Regulating Emotion After Traumatic Brain Injury

Hartimage610In the wake of a traumatic brain injury (TBI), friends and family may find it easy to understand that physical recovery will take time. Fewer people are aware that TBI can take a significant toll on the emotional well-being of the injured person. Yet studies have shown that up to a third of all people with a TBI, whether mild or severe, experience irritability and anger. And patients who wrestled with anger prior to injury may find that a TBI intensifies the problem.

According to Tessa Hart, PhD, director of the MossRehab Traumatic Brain Injury Clinical Research Laboratory and director of the Moss Traumatic Brain Injury Model System, patients with TBI have legitimate reasons to feel angry.

“The brain is the organ that controls emotions,” says Dr. Hart, “and injury to the brain can affect how you express emotions, including anger and irritation. Patients with brain injury also experience drastic changes in their lives, such as the loss of independence, and cognitive problems that interfere with simple things like following a conversation. All of these changes can be very frustrating and can contribute to outbursts of anger. Patients who are angry after a brain injury should know that they are not alone—these are common problems.”

Problems with irritability and anger also can adversely affect those who interact with patients.

“Many people with TBI are at risk for losing their social support networks,” says Dr. Hart, “because people who display anger tend to drive others away. Irritability is also something that can be very difficult for professionals to handle—even those with experience treating brain-injured patients. Compared with other emotional disorders, such as depression and anxiety, anger doesn’t tend to garner much sympathy from others.”

Outside of a few small trials, the management of anger and irritability after brain injury is an area that is only beginning to be explored.

In 2011, Dr. Hart and colleagues from MRRI and Craig Hospital in Englewood, Colorado launched the first multicenter, randomized controlled trial of a psycho-educational treatment for anger following TBI. Funded by an NIH grant, the trial is designed to test and refine a unique protocol that teaches patients how to manage their anger more effectively.

Combining their brain injury expertise with the anger management expertise of collaborator Roland Maiuro, PhD, who directs a domestic violence center in Seattle, Dr. Hart and her colleagues have adapted anger management principles and techniques so that they can be used by patients who have difficulty with reasoning and memory.

“During eight highly structured one-on-one sessions, therapists and patients are guided by a manual that is almost scripted,” says Dr. Hart. “There’s a lot of repetition, which helps to compensate for memory deficits. For example, sessions always begin with a review of the previous session and then end with a recap of the current session. Each session has a particular theme or topic, and topics are organized so that they begin with introductory educational material, and gradually incorporate more sophisticated techniques for self-managing anger.”

The sessions are designed to help patients recognize their feelings and why they have them. Patients learn that anger is a protective emotion that occurs when they feel threatened. They discover that after brain injury, they are more susceptible to feeling belittled, confused, or frightened, and they learn that it’s easy to react to these threats in a knee-jerk way, with anger.

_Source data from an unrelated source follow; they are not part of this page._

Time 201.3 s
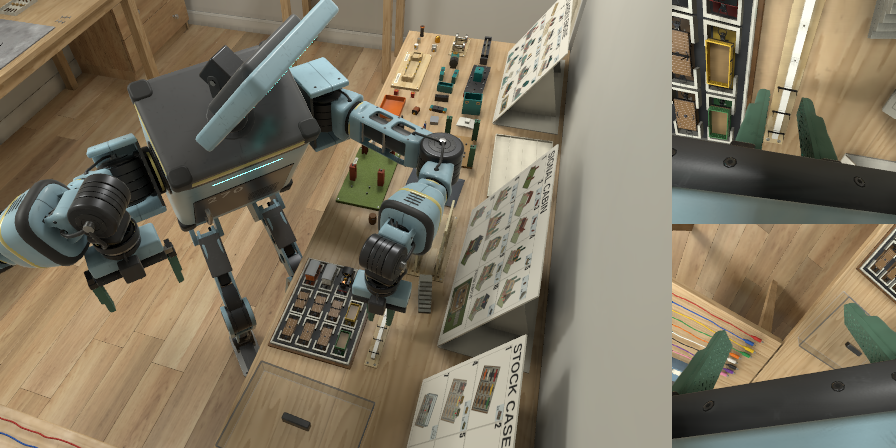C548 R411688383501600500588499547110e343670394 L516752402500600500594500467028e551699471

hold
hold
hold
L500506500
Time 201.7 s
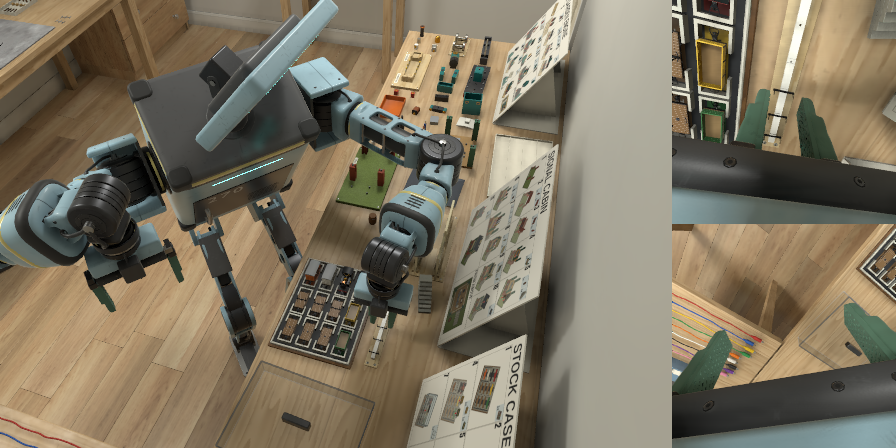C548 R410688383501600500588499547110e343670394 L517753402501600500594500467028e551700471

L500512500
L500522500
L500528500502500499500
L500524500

“We teach people to express the underlying emotions instead of reacting in anger. Patients might learn to say ‘I’m confused, can you explain that?’ which works better than a frustrated outburst. We show them how to express themselves in more effective ways to get what they need.”

One patient, who had automatically responded to her mother’s complaints with anger, gradually learned to change their interactions.

“When my mother started complaining to me,” she said, ‘I learned to say: ‘Mom, I really need a time out right now. I know you’re just venting, but can we talk about it later? You can finish venting in about 20 minutes. Right now I’m feeling overwhelmed.’”

The patient’s mother understood and apologized, and communication between the two became more productive.

Recently Dr. Hart and colleagues added a special type of follow-up, a “treatment enactment” phase, to their trial.

“This part of our research is unique,” says Dr. Hart. “The treatment enactment phase allows us to find out how a person has changed his or her everyday behavior in response to this therapy. We hear about the changes in patients’ daily lives, and so far we are getting promising feedback that will help us make the therapy even better.”

At MRRI, Dr. Hart also directs other research involving emotional regulation, including a randomized controlled trial examining the use of the everyday technology of text messaging to help individuals with TBI manage anxiety and depression.